The ionic loss of the AEMs was calculated by comparing the integral of the (protonated) amine signals around 9 ppm, originating from the degradation of piperidinium, with the intensity of all the aromatic signals (7–8 ppm), which remained unaffected by the alkaline treatment. The results are summarized in Table 3 and revealed that PpTDMP was the most stable AEM in the present study, with a mere 14% ionic loss, after storage in 5 M NaOH at 90 °C for 20 days. Under the same conditions, the reference samples PTPipQ83 and PTPipQ100 showed an ionic loss of 52 and 42%, respectively, which was significantly higher than that of PpTDMP. Moreover, in PpTDMP half of the degradation occurred via Hofmann elimination, accounting for 7% ionic loss. In comparison, Hofmann elimination was the primary pathway in the benchmark AEM, corresponding to 42% ionic loss for PTPipQ83 (out of a total 52% ionic loss). The most possible reason for the superior alkaline stability of the present AEMs lies in the more favorable cationic arrangement. First of all, the piperidinium rings are attached in the 4-position. This greatly enhances the alkaline stability of the cation,⁵² in comparison to corresponding piperidinium rings tethered at the 1(N)-position.⁵⁵ Furthermore, the ring strain imposed by the rigid polymer chain are alleviated in, e.g., PpTDMP, as opposed to the benchmark PTPipQ100 where the cations are directly incorporated in the backbone. In PpTDMP, the piperidinium rings are separated from the backbone, which significantly facilitates the ring relaxation to impede ionic loss. This was supported by the reduced ionic loss via Hofmann elimination, in comparison to the PAP benchmark materials. Electron-withdrawing substituents located in the vicinity of cations usually decrease their alkaline stability.⁵⁹ However, in the present case the quite strongly electron-withdrawing trifluoromethyl group seemed to be distant enough from the piperidinium ring in the polymer structure not to deteriorate its alkaline stability.
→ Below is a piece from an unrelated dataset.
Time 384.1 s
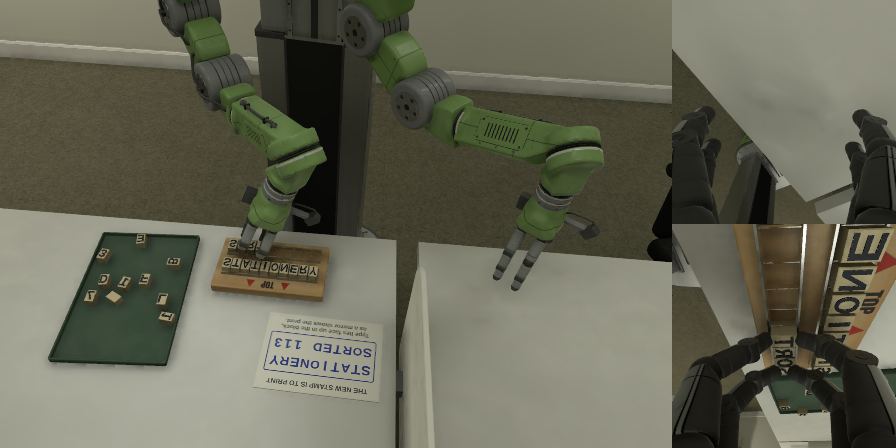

Table 3 Ionic loss of the AEMs obtained by ¹H NMR analysis after storage in 5 M aq. NaOH at 90 °C for 20 days

AEM	Ionic loss (%)
	Total	By Hofmann elimination
PpTDMP	14	7
PpTASU	41	12 + 17 (outer + inner ring)
PmTDMP	18	10
PmTASU	39	14 + 21 (outer + inner ring)
PTPipQ83	52	42
PTPipQ100	42	35

---

Experimental

Materials

The following chemicals were purchased from Sigma-Aldrich: p-terphenyl (99%), 1,1,1-trifluoroacetic acid (TFA, 99%), N,N-diisopropylethylamine (DIPEA, ≥99%), NaNO₃ (99%), AgNO₃ (99%), 1,5-dibromopentane (97%), chloroform-d (99.8 at% D), dimethyl sulfoxide (DMSO, reagent grade), DMSO-d₆ (99.96 at% D), K₂CO₃ (99%), N-methyl-2-pyrrolidone (NMP, reagent grade), triflic acid (TFSA, 99%), pyridine (≥99%, reagent grade), trifluoroacetic anhydride (TFAA, ≥99%), methyl iodide (MeI, 98%, stabilized), isonipecotic acid (97%), ethyl acetate (EtOAc, ≥99.5%). Diethyl ether (Et₂O, reagent grade), isopropanol (IPA, reagent grade), NaOH (99%, pellets), toluene (99.5%, reagent grade), Na₂CO₃ (99%) and NaBr (99%) were obtained from VWR. Biphenyl (Acros, 99%), HCl (ThermoFischer, 37%), m-terphenyl (Alfa Aesar), acetonitrile (HPLC grade, Fisher scientific), 9,9-dimethyl-9H-fluorene (Ambeed) and all the chemicals listed above were used as received. Dichloromethane (DCM) used in the polymerizations was collected from MBraun dry solvent dispenser system MB-SPS 800.

Polymer synthesis

Synthesis of monomer TFPip. The ketone monomer 2,2,2-trifluoro-1-(4-piperidine)ethanone (TFPip) in the hydrochloric salt form was synthesized in two steps as presented in Fig. 1. Isonipecotic acid (13 g, 100 mmol, 1 equiv.) was dissolved in toluene (40 mL) in a 250 mL three-neck round bottom flask, and TFAA (78 mL, 561 mmol, 5.58 equiv.) was slowly added while stirring. The reaction mixture was cooled to 0 °C using an ice bath. Next, pyridine (65 mL, 807 mmol, 8.02 equiv.) was added dropwise. After the addition was completed, the temperature was increased to 50 °C, and the reaction was allowed to proceed for 48 h under nitrogen atmosphere. The reaction solution was then cooled to 0 °C, and deionized water (143 mL) was added dropwise before raising the temperature to 45 °C for 2 h. After the solution separated into layers, it was extracted with ethyl acetate (EtOAc, 4 × 125 mL). The organic phase was washed with deionized water (200 mL), saturated Na₂CO₃ (200 mL), and a saturated NaCl (200 mL) solution, before drying with Na₂SO₄. Following removal of the solvent using a rotary evaporator, the pure product was separated by dry column vacuum chromatography (DCVC) using EtOAc : heptane (0 : 100 to 55 : 45) as eluent. The still impure product was added to a 100 mL round bottom flask filled with concentrated HCl (50 mL) and deionized water (150 mL) and heated to 100 °C and left stirring overnight. The solution was cooled to room temperature, and the solvent was evaporated to obtain a dark solid, which was recrystallized from acetonitrile to gain the final product as a light tan crystal. This gave 25.2 g product at a total isolated yield of 58%.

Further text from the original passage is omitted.